“好呀,”鄢琦取过自己那件嫩绿色的无袖长裙,又拿起一旁的淡紫色长裙,笑意盈盈地看着她,“要不要试试?”
周晓月拎着那件剪裁精致的礼物,向鄢琦挑了挑眉,风风火火地拉上了试衣角落的落地帘。
鄢琦等待她的间隙,翻看着手里那个披肩的纹样,仿佛被触动了灵感开关,对着妹妹取下的绿松石耳环出神。
只是下一秒,她在披肩的防尘袋中摸到两张塔罗牌,一张是星星牌,另一张是月亮牌。她无奈地笑了笑,大约是周晓月随手一放。
可当她翻开月亮牌的背面时,才发现那里用西班牙语写了一句,“当新月升起时,迷失的驼铃会找到绿洲。”

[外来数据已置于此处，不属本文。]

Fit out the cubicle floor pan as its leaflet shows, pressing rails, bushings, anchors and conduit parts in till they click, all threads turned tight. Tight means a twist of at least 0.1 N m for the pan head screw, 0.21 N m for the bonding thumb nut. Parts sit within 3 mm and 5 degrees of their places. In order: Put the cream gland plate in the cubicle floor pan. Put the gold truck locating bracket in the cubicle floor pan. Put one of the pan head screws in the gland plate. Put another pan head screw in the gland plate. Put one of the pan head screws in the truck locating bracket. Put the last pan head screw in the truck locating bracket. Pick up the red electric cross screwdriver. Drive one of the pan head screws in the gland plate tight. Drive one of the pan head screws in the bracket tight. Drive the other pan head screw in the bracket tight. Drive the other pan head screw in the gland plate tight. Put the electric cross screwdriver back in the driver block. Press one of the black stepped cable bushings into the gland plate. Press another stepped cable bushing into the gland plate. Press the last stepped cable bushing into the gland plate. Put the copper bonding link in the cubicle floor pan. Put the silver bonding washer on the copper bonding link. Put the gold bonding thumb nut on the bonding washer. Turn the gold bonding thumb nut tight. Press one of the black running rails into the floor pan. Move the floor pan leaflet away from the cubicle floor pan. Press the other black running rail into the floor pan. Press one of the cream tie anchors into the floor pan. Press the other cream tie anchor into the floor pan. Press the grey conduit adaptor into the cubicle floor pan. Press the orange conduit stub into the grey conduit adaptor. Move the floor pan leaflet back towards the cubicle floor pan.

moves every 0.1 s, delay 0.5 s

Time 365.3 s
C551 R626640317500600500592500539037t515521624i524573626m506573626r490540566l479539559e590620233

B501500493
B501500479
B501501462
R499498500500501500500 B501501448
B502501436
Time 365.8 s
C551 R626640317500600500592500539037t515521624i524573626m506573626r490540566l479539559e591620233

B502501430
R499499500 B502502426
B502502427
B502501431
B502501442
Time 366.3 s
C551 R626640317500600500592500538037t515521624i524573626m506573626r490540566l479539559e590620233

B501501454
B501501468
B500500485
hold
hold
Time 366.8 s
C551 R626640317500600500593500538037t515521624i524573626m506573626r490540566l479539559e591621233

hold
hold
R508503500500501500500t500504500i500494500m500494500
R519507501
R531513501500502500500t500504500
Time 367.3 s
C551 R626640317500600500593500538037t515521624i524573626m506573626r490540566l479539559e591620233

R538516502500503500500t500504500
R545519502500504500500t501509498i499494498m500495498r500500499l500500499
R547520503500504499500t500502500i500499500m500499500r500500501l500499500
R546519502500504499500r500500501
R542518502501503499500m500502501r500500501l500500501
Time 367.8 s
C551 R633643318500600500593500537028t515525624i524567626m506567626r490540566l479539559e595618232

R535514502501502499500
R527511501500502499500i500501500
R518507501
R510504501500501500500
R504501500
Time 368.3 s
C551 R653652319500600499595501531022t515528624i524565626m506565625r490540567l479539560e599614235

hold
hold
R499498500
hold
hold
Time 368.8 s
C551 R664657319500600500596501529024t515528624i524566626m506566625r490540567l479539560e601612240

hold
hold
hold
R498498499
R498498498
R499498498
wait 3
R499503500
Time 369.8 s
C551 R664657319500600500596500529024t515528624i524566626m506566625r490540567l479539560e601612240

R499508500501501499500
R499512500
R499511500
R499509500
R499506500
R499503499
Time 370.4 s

指尖传来细微的麻痹感,她轻抚着披肩上温润的珠绣,忽然听见自己如擂鼓的心跳。
关铭健坐在鄢鼎办公室那张紫檀木茶台旁,骨瓷茶杯里的大红袍正氤氲着热气。
窗外中环的霓虹灯牌在雨幕中晕染成一片,暮春潮湿的空气通过抽湿机,裹着木质香熏精油的香气扑鼻而来。
“这几日闭门思过,可悟出什么道理了?”
关铭健翘着二郎腿,坐在一旁的沙发上,淡淡地放下茶杯,望着眼前脸色阴沉的鄢以衡,饶有兴味地勾起唇角。
年轻男人没有接话,只是恭敬地望向坐在主位一言不发的父亲,眼神里充满了不服输的意味。